The agreement will specifically see plant cell-derived saffron and other bioactive ingredients for health and wellness products distributed in the South Korean market.

Um Tae Wook, CEO of Wooree Green Science, a subsidiary of South Korean firm Wooree Bio, said the company was excited to collaborate with Ayana Bio to create ingredients for applications across food and beverages, cosmetics, and pharmaceuticals.

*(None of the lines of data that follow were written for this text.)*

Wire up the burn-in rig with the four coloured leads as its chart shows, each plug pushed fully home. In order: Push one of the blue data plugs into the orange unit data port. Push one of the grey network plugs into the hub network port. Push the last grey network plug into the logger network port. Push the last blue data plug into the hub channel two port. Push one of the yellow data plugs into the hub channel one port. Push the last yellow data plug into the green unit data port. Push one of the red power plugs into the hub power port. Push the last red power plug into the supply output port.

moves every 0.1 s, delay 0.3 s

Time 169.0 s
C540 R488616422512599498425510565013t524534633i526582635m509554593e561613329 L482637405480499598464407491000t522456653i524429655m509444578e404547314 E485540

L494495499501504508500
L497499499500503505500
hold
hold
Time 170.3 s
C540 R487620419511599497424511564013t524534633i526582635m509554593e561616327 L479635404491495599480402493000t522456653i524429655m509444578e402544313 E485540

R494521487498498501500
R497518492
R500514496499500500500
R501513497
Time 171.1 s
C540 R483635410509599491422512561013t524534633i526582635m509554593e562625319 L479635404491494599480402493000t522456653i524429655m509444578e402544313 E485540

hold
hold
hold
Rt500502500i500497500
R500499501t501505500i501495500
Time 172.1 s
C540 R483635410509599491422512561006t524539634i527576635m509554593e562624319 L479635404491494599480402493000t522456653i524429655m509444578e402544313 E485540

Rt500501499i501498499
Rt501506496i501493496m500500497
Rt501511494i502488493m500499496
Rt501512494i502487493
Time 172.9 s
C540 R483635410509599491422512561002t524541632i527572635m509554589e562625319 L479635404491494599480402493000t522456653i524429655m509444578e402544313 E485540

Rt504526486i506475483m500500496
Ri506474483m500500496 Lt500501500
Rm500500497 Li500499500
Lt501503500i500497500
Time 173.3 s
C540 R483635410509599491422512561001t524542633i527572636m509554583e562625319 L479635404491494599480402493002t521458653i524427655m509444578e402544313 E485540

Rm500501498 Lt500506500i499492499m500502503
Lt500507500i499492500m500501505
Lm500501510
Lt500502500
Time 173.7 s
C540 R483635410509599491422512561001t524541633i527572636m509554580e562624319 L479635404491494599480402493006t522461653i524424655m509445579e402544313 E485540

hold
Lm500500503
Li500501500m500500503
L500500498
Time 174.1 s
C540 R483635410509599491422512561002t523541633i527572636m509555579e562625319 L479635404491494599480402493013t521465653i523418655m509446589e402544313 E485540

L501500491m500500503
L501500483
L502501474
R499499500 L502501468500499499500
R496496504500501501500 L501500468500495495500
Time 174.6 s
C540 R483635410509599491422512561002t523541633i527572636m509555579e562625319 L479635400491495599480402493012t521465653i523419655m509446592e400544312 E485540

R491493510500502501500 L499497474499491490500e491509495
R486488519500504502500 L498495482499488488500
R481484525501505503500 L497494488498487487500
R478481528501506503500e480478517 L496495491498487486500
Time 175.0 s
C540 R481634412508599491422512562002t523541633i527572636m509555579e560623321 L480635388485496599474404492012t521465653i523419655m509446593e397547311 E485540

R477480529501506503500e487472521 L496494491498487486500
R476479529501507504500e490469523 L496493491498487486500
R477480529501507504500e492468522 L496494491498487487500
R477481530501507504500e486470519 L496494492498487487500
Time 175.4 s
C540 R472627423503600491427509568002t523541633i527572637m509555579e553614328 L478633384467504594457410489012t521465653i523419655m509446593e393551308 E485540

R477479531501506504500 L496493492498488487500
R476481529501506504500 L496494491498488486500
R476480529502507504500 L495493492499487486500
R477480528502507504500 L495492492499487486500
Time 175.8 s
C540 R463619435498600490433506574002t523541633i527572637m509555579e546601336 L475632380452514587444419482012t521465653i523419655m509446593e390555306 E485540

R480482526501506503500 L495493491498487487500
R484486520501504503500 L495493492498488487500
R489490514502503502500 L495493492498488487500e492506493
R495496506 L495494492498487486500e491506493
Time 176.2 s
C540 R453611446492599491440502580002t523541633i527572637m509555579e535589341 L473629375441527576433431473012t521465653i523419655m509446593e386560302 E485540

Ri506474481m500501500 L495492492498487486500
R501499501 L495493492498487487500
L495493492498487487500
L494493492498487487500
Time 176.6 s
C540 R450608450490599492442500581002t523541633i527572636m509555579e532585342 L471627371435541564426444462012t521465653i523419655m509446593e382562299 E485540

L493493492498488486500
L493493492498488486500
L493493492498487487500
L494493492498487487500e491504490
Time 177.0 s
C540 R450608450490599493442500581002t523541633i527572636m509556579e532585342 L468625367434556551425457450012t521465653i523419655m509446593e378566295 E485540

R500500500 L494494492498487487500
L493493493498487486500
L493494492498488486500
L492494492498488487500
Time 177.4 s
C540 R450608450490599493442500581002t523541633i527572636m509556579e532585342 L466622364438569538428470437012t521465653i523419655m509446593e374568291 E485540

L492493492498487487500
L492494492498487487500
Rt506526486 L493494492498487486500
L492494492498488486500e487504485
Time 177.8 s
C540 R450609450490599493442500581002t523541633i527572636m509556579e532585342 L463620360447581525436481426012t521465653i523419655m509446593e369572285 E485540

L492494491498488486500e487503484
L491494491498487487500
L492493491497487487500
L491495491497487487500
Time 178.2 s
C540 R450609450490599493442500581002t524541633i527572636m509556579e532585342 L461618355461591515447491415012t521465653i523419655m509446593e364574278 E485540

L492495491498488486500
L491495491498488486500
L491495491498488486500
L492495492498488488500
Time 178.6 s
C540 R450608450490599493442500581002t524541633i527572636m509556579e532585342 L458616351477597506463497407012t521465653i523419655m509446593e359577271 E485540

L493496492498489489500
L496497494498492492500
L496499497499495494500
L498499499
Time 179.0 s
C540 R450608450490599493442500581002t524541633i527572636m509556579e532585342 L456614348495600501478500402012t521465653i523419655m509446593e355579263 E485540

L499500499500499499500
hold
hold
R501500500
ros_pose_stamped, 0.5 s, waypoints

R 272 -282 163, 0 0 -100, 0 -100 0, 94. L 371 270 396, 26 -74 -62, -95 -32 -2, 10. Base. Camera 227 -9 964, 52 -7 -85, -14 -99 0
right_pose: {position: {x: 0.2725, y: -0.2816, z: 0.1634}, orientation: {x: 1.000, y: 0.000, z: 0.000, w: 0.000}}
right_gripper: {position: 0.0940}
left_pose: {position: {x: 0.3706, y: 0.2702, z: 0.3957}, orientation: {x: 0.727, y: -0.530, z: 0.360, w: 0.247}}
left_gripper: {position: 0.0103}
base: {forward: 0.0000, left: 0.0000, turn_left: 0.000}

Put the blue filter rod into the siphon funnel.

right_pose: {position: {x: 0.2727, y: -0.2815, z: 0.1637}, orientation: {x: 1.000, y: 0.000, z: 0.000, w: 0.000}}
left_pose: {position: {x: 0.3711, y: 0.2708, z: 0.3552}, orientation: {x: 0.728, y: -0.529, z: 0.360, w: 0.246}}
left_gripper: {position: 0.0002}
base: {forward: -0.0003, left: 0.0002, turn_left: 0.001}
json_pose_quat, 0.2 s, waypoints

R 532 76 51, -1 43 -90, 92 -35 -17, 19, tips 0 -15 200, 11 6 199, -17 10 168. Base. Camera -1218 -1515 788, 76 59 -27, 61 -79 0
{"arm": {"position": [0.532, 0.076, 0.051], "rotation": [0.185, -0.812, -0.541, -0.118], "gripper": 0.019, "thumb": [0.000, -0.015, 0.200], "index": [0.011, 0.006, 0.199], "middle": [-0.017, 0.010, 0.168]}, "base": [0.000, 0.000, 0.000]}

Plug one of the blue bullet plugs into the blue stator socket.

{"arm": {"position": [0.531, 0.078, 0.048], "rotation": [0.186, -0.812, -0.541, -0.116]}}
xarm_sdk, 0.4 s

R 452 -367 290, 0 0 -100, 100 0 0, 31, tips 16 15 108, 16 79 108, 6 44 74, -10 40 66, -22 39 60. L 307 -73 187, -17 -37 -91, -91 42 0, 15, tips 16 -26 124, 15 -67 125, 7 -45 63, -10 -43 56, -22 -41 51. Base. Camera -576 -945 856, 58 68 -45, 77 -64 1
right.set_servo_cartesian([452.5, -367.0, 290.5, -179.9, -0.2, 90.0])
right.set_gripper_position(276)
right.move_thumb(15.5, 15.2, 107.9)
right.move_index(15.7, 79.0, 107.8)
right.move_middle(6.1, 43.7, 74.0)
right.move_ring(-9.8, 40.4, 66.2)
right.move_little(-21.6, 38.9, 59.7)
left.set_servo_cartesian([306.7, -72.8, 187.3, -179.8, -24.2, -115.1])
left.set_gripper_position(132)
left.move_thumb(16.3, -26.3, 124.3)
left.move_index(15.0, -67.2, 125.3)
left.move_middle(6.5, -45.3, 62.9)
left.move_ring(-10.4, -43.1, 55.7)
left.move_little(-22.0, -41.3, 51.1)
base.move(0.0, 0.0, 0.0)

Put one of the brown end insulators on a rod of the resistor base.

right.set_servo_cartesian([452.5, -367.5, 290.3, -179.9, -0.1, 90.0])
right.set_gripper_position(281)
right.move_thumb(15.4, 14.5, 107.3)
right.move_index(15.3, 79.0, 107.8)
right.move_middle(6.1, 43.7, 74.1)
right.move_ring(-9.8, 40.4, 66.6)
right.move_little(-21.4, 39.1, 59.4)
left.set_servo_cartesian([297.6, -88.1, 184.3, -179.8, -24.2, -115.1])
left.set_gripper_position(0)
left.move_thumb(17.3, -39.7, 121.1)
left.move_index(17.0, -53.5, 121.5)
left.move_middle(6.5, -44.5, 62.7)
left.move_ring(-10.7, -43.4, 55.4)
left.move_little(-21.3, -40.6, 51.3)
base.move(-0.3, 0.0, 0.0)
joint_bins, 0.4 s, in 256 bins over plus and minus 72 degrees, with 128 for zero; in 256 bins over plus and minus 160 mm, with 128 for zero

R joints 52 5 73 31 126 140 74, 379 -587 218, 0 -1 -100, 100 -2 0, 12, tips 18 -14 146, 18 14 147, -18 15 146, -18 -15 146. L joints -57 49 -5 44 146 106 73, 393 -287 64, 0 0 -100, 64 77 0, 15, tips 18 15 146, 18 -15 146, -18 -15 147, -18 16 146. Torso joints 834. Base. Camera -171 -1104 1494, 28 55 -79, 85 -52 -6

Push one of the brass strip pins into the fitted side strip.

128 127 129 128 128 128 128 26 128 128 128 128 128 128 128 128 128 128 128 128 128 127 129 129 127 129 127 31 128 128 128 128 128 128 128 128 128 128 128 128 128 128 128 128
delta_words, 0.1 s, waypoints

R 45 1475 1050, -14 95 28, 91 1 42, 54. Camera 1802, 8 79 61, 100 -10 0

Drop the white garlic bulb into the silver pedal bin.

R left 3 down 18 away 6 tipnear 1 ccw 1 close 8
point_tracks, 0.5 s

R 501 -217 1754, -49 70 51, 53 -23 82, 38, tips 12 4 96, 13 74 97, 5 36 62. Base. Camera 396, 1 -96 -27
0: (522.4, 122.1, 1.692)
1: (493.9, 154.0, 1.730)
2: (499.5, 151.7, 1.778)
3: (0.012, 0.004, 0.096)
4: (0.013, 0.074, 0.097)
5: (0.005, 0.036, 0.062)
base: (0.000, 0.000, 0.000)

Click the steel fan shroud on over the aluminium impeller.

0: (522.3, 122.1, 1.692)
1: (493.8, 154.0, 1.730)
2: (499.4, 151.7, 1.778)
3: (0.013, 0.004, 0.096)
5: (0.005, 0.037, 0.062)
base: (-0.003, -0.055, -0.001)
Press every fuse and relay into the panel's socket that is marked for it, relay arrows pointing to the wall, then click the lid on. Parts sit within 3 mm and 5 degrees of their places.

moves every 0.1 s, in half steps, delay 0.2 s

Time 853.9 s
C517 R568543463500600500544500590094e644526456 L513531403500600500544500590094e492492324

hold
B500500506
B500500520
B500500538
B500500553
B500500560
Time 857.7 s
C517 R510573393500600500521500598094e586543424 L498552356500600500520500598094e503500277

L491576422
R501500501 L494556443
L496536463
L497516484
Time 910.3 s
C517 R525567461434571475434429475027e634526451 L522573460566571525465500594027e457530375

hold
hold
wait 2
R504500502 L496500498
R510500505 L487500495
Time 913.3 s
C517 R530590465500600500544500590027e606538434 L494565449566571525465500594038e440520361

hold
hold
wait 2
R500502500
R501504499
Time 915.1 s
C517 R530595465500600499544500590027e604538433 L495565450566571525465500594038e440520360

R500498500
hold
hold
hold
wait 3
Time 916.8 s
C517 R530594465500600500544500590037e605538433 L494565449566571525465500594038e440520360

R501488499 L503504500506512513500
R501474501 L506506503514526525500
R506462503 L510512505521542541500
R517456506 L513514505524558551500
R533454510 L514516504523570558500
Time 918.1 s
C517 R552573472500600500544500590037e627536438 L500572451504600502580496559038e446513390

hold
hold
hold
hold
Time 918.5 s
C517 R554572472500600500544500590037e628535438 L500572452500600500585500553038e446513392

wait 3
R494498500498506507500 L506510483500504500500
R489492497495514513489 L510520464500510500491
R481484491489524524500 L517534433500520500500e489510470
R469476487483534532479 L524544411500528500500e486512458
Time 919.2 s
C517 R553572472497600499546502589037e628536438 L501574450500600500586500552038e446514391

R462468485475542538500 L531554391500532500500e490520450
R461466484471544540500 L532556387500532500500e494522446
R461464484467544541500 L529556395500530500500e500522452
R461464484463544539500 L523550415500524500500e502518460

Saffron is even more difficult to grow in face of climate change

Current growth methods require up to 170,000 flowers to produce just one kilo of saffron, making it a prohibitively expensive ingredient for supplements. Saffron also faces several climate change issues, like shifting weather patterns, pollution and water shortages in the limited number of countries where traditional production happens. Despite the challenges, saffron remains an attractive botanical-based ingredient due to its role in aiding weight loss by suppressing appetite and increasing metabolism.

Ayana Bio’s ingredient portfolio includes various high-value ingredients with scarcity issues such as hedge nettle, sage, echinacea, and lemon balm.